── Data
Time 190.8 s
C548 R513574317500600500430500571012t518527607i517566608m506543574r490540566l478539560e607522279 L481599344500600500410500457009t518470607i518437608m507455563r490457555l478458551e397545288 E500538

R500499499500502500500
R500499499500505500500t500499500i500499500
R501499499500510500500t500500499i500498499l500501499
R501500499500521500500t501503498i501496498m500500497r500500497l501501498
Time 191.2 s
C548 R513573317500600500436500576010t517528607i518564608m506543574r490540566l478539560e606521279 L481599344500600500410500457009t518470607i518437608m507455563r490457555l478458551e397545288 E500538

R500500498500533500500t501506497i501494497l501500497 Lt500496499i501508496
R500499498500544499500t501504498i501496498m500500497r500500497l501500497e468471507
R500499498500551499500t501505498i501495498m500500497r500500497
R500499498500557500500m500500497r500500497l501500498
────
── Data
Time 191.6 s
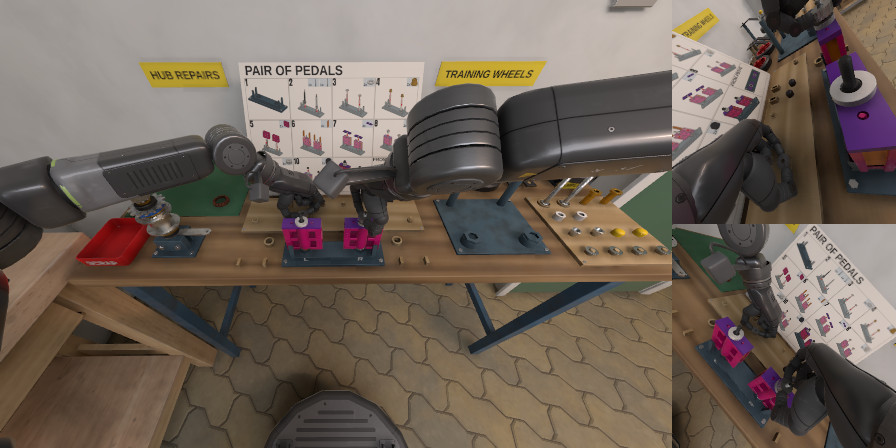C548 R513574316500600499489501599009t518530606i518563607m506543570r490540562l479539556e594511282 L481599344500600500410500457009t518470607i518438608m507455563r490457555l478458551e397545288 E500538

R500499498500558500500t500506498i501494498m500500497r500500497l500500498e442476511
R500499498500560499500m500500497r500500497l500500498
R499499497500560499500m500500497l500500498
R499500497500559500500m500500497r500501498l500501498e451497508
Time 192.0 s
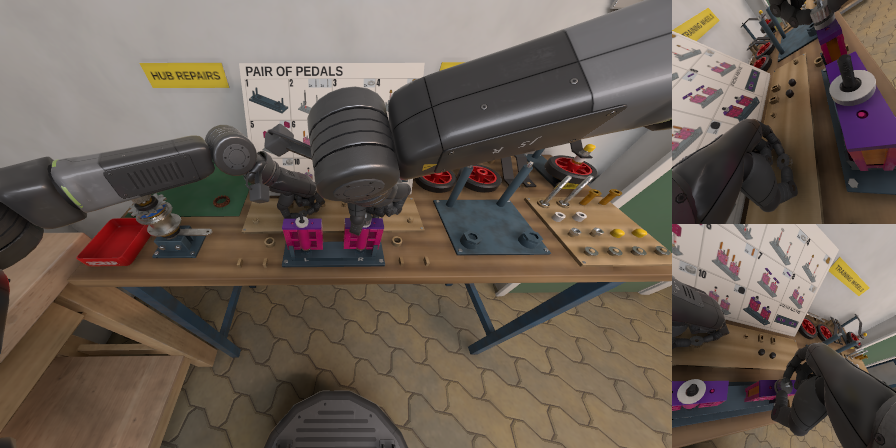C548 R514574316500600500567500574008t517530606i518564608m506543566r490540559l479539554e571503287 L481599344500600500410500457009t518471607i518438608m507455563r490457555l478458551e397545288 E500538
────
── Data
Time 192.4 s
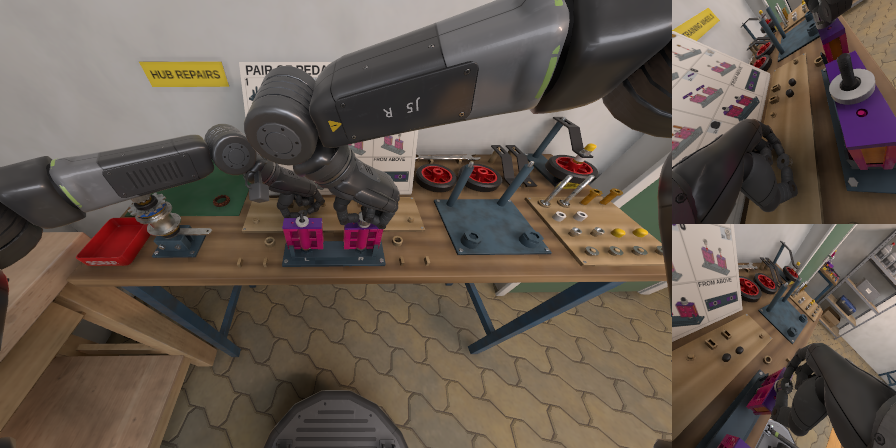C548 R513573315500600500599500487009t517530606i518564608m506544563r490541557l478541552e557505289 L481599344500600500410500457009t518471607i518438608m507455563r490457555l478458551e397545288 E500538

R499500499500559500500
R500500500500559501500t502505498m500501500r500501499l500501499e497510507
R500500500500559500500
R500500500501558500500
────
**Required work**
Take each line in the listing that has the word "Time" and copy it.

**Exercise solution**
Time 190.8 s
Time 191.2 s
Time 191.6 s
Time 192.0 s
Time 192.4 s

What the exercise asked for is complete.